Anyway, all of this to say, Happy Valentine's Day, whether you're a cynic or a romantic, or somewhere in between. Hope you get exactly what you want from this day.

Now, if you'll excuse me, I've got a Valentine to snuggle.

Cuddle up, baby.

Wednesday, February 9, 2011

Sarah's News

Okay, Sarah gave me the okay to spill the beans.

She and Bryan are expecting baby #3.  WHAT?  I'd just like to go on the record as saying that Nate and I knew it, before she ever even announced it.  And boy do we love to be right.

So CONGRATULATIONS, Sar!  You are a much braver woman than I.

Tuesday, February 8, 2011

A little update

In case you're wondering, YES, I did forget about you. I've been otherwise occupied with so many things...

 A family night, for example, where I found out that Sarah had some very interesting news...

 Or just chilling with this adorable, precious boy. He quite frequently has his mouth open, for one reason or another, which means he takes after his mommy quite a bit...

 And I'm a little late in updating this, but Milo had his first bath in the whale tub quite a while ago. He wore his bathrobe a little more recently, only because I forgot that we had it. 
 Then, of course, I've been hanging out with my two favorite men. Look how proud Nate is!

And in case you missed the birth announcement, here is the sweetest picture of the most fantastic baby in the world.

So yeah, I've been a little busy. I'm sure you understand.

Wednesday, February 2, 2011

Oh be careful little ears

Oh be careful little ears what you hear...

In case you've heard enough about my little man (which couldn't be possible), let's take a little trip to my sister Sarah's house and peek in at dinner time in the Williams' home.  Picture Sarah and Bryan sitting down to eat with their two sweet girls, Lily, 3 1/2, and Kaylee, 7 months.

I imagine Sarah serving the food, asking Bryan about his day, while Kaylee sits there beaming as she always does, and Lily waits patiently for her plate.  As she waits, she tries out a new phrase.  Lily, precious precious Lily, precious precocious Lily, looks at Sarah and calmly says, "Son of a b****."

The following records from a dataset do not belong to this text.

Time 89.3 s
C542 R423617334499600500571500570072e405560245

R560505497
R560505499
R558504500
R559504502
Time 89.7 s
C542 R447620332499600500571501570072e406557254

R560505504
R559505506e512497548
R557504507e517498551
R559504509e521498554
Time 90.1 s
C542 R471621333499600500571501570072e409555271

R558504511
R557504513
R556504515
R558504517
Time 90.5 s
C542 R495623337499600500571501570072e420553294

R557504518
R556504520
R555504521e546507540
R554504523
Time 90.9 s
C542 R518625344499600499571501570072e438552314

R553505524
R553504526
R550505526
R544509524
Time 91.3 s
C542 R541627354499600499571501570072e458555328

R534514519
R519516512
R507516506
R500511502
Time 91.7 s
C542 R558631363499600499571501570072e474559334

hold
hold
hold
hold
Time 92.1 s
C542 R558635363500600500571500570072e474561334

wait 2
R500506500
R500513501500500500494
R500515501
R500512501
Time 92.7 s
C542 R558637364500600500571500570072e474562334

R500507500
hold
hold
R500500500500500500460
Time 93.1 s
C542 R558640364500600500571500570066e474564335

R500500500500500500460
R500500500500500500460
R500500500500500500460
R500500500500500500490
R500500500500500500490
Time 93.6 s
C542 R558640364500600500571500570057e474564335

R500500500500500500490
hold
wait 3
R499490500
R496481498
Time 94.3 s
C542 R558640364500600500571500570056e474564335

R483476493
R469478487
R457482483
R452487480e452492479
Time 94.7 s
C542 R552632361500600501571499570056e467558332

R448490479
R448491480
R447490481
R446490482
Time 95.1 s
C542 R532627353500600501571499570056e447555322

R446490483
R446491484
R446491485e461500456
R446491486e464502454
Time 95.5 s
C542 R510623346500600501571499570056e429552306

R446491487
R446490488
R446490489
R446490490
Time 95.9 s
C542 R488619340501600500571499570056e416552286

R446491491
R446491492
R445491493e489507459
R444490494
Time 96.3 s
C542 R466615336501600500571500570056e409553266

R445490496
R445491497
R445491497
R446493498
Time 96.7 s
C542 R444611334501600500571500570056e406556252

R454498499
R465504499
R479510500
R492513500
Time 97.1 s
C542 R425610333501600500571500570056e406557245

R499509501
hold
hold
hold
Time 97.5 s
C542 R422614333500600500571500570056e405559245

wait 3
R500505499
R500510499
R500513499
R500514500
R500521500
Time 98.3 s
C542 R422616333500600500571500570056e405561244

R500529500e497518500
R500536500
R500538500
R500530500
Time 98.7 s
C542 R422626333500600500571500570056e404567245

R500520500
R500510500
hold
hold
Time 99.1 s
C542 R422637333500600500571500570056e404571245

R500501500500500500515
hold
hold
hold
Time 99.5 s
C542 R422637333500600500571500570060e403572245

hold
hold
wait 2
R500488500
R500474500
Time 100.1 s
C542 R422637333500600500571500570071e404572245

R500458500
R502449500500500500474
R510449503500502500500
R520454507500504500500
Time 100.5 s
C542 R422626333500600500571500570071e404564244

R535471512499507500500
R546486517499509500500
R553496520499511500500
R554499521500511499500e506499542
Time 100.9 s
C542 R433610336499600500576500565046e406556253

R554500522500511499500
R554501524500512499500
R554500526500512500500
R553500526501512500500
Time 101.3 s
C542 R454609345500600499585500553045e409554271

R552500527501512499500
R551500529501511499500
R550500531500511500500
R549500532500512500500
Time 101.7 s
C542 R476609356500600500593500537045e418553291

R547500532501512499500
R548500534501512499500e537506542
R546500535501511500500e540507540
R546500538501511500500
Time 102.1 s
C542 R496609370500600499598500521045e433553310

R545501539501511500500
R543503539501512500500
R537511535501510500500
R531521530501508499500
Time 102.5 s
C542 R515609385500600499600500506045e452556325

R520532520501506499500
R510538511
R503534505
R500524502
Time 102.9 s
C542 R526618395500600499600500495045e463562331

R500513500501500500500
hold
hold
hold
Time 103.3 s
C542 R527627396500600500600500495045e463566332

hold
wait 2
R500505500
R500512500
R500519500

Now, I wasn't there, but I assume Sarah's reaction was much more tame than mine would have been. I can picture her saying, "Excuse me, young lady, what did you say?"

To which this innocent little angel would reply, "Son of a b****, Mommy."

Now I know for a fact what Sarah said at this point.  "Lilia Grace Ann Geiger, that is a naughty word and we do not say that!"

And here's where it gets interesting, because Lily responds, "But Mommy, Uncle Mikey says that all the time!"

Uncle Mikey happened to be at my house when he got the text telling him what happened.  And he swears up and down that he would never say such a word in front of Lily.  Tough call.  All I have to say is...

Oh be careful little ears what you hear...

Tuesday, February 1, 2011

The Chat

I caught the sweetest moment last night - Nate and Milo having a bit of a chat. It looks like they're both participating, but really, Milo was doing most of the talking.

Evenings at our house are such a treat. Nate is home from work, there's home-cooked food, and the three of us just hang out, Nate and I doting on Milo. This is exactly how life is supposed to be.